The Mixed Reality Laboratory at the University of Nottingham has developed the Hybrid Gifting platform as part of a larger research project with multiple partners. The platform has been developed to allow people to create a personalised multimedia digital gift to send along with a physical gift. This can be up to four pieces of content in any combination – from a favourite song or special photos to bespoke audio and video content.
The university trialled the platform for the first time with Studio Chocolate in Nottingham to offer a hybrid chocolate Valentine’s gift. Studio Chocolate’s beautifully designed, handmade Hybrid Artist Chocolate Collection was offered with a unique link to a web page where the customer could easily add or create their own content. Along with the chocolates, the lucky recipients will receive a QR code that will open and play their digital gift.
Dr Jocelyn Spence from the University of Nottingham said: “This past year has shown us more than ever just how important digital platforms are for maintaining personal connections with people.
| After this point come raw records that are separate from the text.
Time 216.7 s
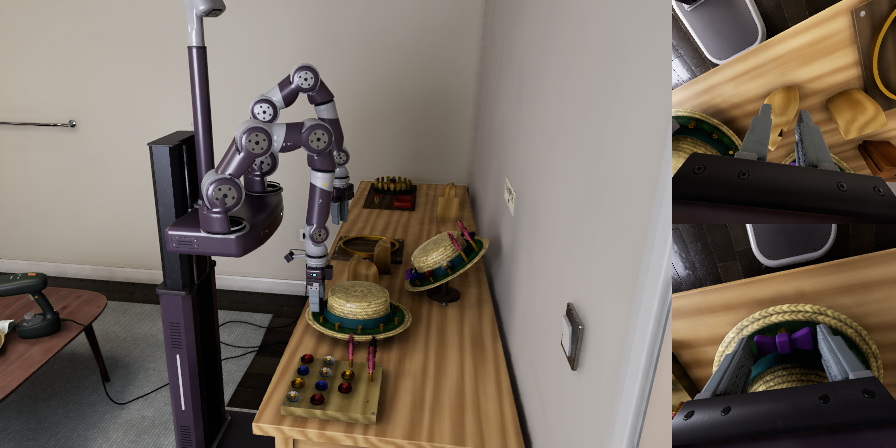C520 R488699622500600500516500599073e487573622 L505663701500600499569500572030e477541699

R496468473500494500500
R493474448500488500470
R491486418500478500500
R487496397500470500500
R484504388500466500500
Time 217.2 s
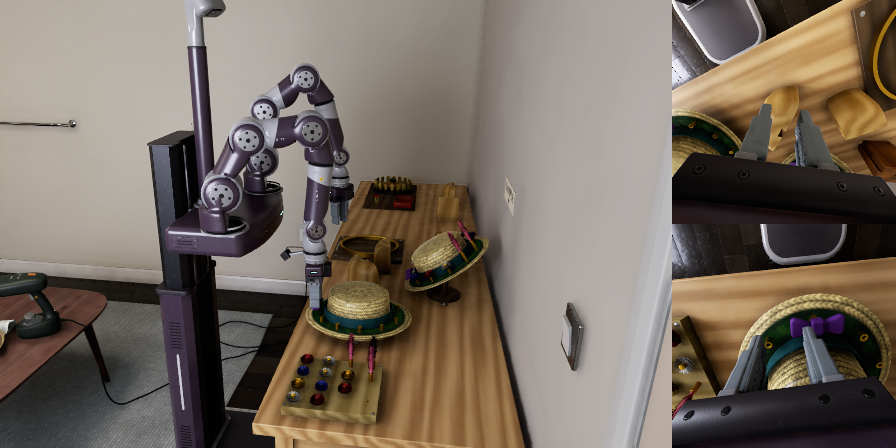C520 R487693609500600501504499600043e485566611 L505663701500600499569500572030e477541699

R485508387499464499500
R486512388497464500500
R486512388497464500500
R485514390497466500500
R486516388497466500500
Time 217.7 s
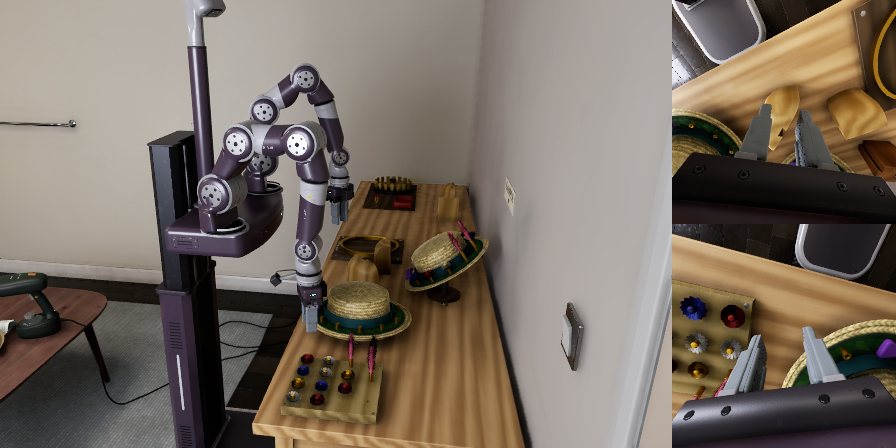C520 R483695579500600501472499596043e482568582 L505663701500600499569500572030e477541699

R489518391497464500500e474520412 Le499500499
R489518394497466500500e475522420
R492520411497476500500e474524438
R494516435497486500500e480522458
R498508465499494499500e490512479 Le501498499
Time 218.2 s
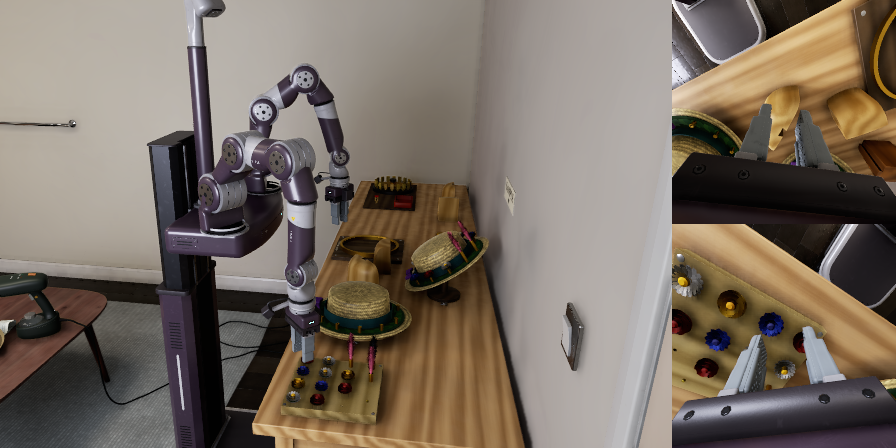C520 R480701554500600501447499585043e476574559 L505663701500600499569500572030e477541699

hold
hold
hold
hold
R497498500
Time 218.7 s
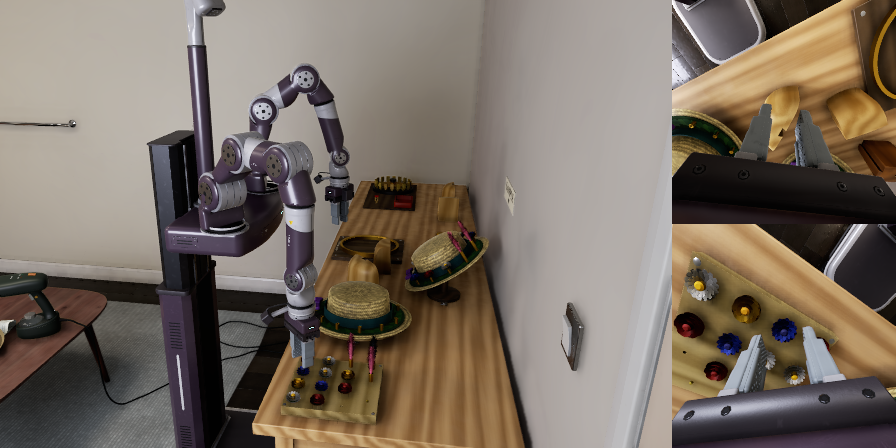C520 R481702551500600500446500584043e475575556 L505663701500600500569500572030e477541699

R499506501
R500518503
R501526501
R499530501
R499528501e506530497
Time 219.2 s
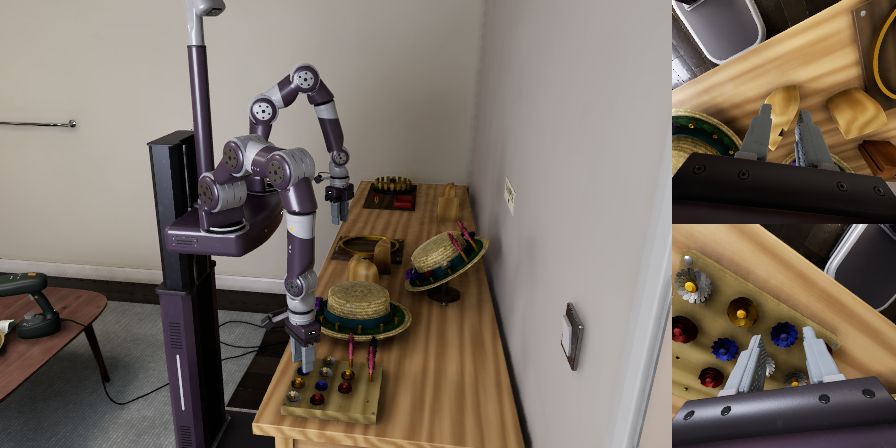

Our Hybrid Gifting platform offers a new way to combine the physical gift with the digital to create a unique and personal experience.”
Ellie Wharrad, Le Cordon Bleu-trained chocolatier and owner of Studio Chocolate, said: “Chocolates are always a popular Valentine’s gift, whether it’s for a DIY date night, a Galentine’s Day treat, or anyone else you want to show some lockdown care to. It’s been really exciting to be able to offer the Hybrid Gift, which has allowed our customers to add a truly personal touch to their gift, which during these difficult times will be extra special.”
The Hybrid Gifting research project has been funded by the EPSRC and aims to create opportunities for UK companies to innovate new products and services in the global marketplace. Through collaboration with commercial and third-sector partners, the researchers will explore how a range of different types of product might become hybrid gifts: fast-moving consumer goods, hand-crafted high-value artisan products, luxury food gifts, and local experiences, each of which could be coupled with a digital component that would enhance its value to both giver and receiver.
Dr Spence continues: “Digital gifting online (giving media such as music, video, images, games and subscription accounts) is still in its infancy, but is a rapidly growing sector of the market. Digital gifts, however, fail to be appreciated as gifts as much as their physical counterparts do, and as such are easily forgotten, and rarely reflected on or reciprocated. We are collecting feedback from our collaboration with Studio Chocolate to refine the Hybrid Gifting platform and develop alternative concepts so we can create, give, enable, sell and study these new products to understand their use and value, and generate a gifting toolkit to support hybrid gifting processes for use by the community.”